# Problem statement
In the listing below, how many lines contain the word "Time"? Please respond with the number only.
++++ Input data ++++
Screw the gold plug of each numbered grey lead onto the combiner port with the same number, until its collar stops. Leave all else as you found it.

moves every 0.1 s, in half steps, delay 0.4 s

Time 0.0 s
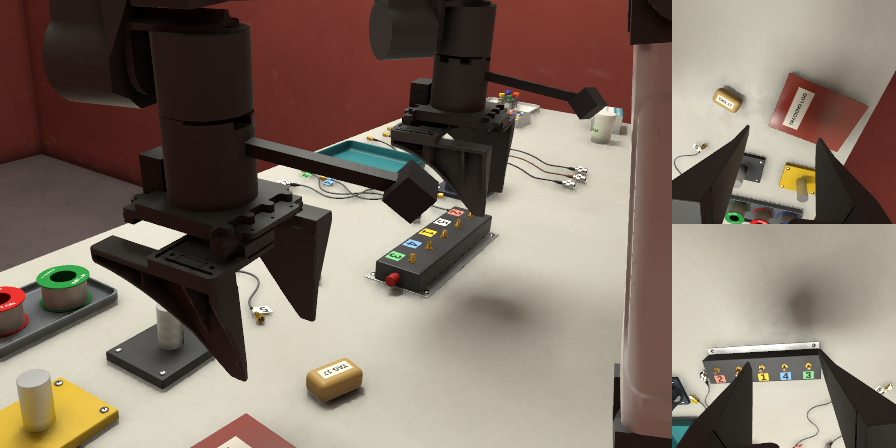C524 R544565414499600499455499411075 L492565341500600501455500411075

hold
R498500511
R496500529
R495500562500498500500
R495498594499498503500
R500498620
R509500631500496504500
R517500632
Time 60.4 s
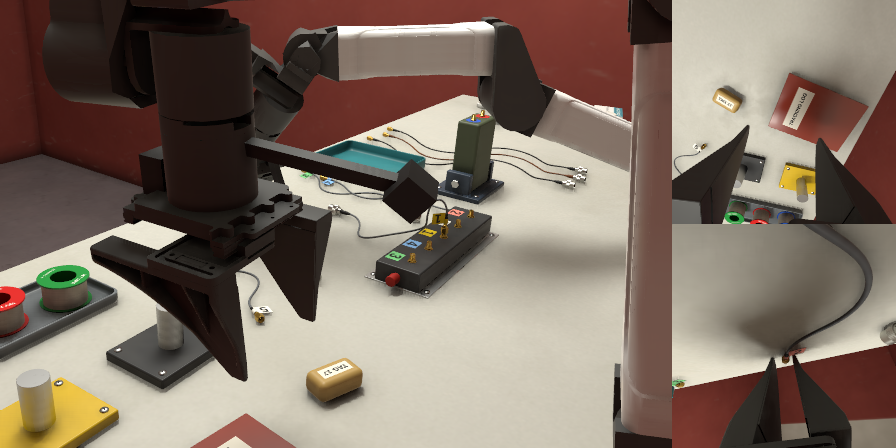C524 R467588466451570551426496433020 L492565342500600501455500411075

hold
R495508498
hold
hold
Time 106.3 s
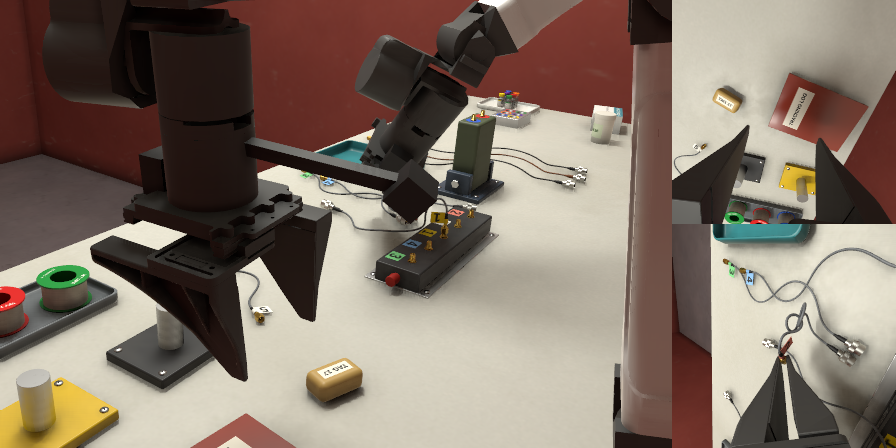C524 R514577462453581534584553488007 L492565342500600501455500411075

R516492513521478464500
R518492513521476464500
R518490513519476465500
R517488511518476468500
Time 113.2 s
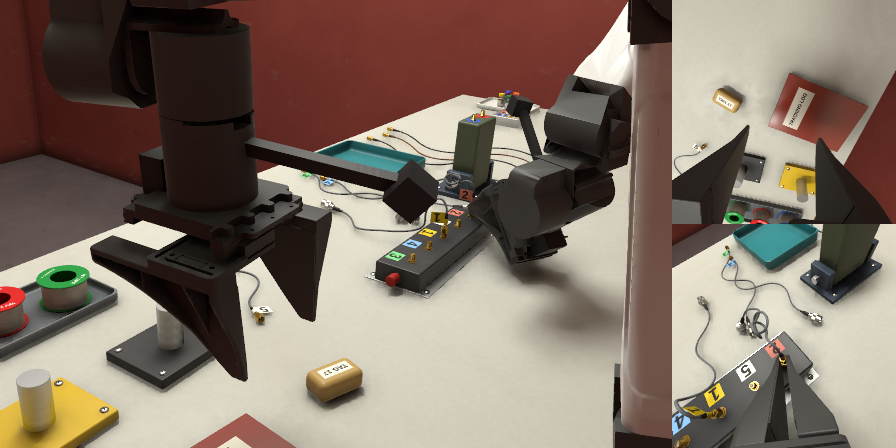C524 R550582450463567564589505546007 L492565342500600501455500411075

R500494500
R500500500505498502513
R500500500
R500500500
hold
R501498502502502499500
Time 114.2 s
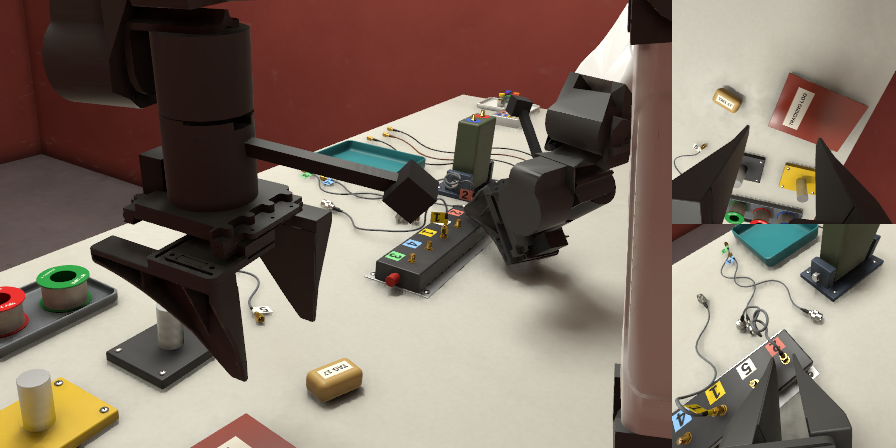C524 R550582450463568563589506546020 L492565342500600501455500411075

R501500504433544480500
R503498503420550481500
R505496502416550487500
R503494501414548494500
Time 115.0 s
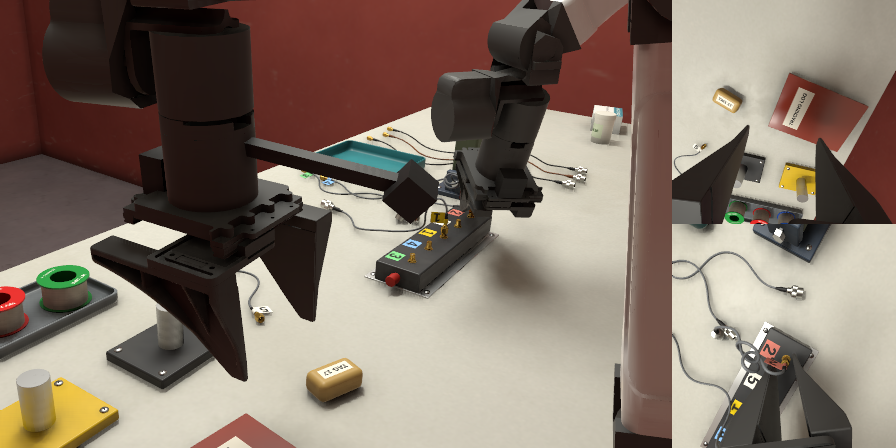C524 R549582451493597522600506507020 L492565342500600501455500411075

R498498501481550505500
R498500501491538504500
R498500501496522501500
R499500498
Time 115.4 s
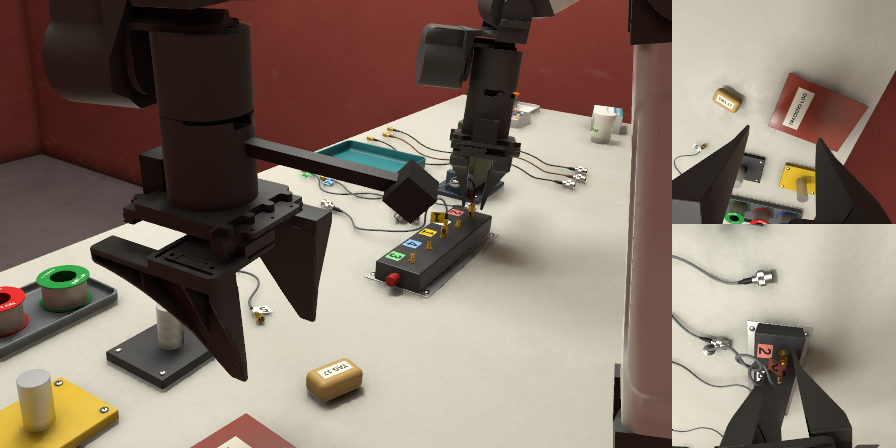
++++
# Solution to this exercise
7